A Letter to My Son, on His Last Day of Preschool

You hatched butterflies in preschool this spring. When I picked you up one sunny day in May, you were delighted to report that several of the butterflies had hatched.

“But where did the caterpillars go?” you asked.

We were so focused on the arrival of the butterflies that I guess we failed to prepare you for this seemingly obvious reality: The presence of the butterflies means the disappearance of the caterpillars.

As I tried to talk you through this, my words caught unexpectedly in my throat.

How can I blame you for wishing to keep both? My journey in motherhood thus far has been a lesson-on-repeat that I can’t hang on to two stages at once. Not only that, but I can neither speed up nor slow down this process of metamorphosis.

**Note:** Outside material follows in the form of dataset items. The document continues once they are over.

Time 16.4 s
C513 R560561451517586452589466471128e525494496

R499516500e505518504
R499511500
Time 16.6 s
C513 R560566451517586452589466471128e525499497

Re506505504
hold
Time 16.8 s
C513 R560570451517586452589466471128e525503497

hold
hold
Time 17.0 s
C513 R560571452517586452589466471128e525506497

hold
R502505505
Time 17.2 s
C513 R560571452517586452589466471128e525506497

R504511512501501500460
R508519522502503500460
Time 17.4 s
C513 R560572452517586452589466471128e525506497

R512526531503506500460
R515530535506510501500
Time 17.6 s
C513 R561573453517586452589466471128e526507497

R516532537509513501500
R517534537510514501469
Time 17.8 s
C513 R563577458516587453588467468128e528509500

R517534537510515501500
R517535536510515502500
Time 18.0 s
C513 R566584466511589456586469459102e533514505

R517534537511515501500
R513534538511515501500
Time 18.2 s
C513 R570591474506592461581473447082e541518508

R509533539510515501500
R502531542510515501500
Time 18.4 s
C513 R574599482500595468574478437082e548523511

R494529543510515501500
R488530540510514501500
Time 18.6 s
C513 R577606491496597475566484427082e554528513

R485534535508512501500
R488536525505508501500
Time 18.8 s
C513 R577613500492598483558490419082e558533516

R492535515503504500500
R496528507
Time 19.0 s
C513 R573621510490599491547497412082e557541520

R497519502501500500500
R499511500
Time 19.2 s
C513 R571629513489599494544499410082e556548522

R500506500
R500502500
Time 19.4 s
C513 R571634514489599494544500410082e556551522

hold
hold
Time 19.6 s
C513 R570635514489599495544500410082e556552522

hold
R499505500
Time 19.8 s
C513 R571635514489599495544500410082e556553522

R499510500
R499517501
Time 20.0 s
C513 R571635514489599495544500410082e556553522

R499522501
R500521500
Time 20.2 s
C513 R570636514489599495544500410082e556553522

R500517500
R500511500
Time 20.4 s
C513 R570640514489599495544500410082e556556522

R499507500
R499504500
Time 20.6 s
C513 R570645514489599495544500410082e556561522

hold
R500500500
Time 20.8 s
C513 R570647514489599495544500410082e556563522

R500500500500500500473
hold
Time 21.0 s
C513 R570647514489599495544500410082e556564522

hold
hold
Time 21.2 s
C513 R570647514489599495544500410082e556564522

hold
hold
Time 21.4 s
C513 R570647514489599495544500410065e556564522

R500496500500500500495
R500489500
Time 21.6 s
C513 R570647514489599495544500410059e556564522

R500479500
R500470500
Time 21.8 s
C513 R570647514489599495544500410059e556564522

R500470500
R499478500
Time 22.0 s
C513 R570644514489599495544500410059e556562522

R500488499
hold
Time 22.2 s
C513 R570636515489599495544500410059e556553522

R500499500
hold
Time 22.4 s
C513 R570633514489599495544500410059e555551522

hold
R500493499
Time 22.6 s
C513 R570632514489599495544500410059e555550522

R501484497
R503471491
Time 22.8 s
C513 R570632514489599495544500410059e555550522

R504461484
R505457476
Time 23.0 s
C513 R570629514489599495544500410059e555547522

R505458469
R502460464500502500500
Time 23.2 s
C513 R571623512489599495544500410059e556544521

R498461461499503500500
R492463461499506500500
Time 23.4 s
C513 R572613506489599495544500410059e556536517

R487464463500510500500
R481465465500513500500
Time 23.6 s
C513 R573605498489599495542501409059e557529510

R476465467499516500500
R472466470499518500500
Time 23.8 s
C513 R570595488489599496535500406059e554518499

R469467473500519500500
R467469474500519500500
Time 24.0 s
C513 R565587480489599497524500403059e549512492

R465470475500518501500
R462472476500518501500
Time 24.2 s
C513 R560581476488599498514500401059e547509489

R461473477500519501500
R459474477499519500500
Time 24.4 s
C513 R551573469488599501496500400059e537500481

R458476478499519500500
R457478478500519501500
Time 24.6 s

Hooray! You learned to walk! But I miss kissing your head now that you no longer ride, kangaroo-style, in your Baby Bjorn.

Hooray! You can go to sleep on your own! But I miss those hushed moments, rocking you in that hand-me-down glider chair.

Hooray! You learned how to make that tricky letter sound! But you no longer call your brother by that beloved lispy nickname.

As Augustine said, “Every change is a kind of death.”

As I watched you onstage at your preschool concert, doing the motions to the song with earnest concentration, I sense delight and wistfulness doing a tug-of-war in my heart. Each stage represents a new accomplishment, a new adventure, a new milestone. And I wouldn’t trade any of them in.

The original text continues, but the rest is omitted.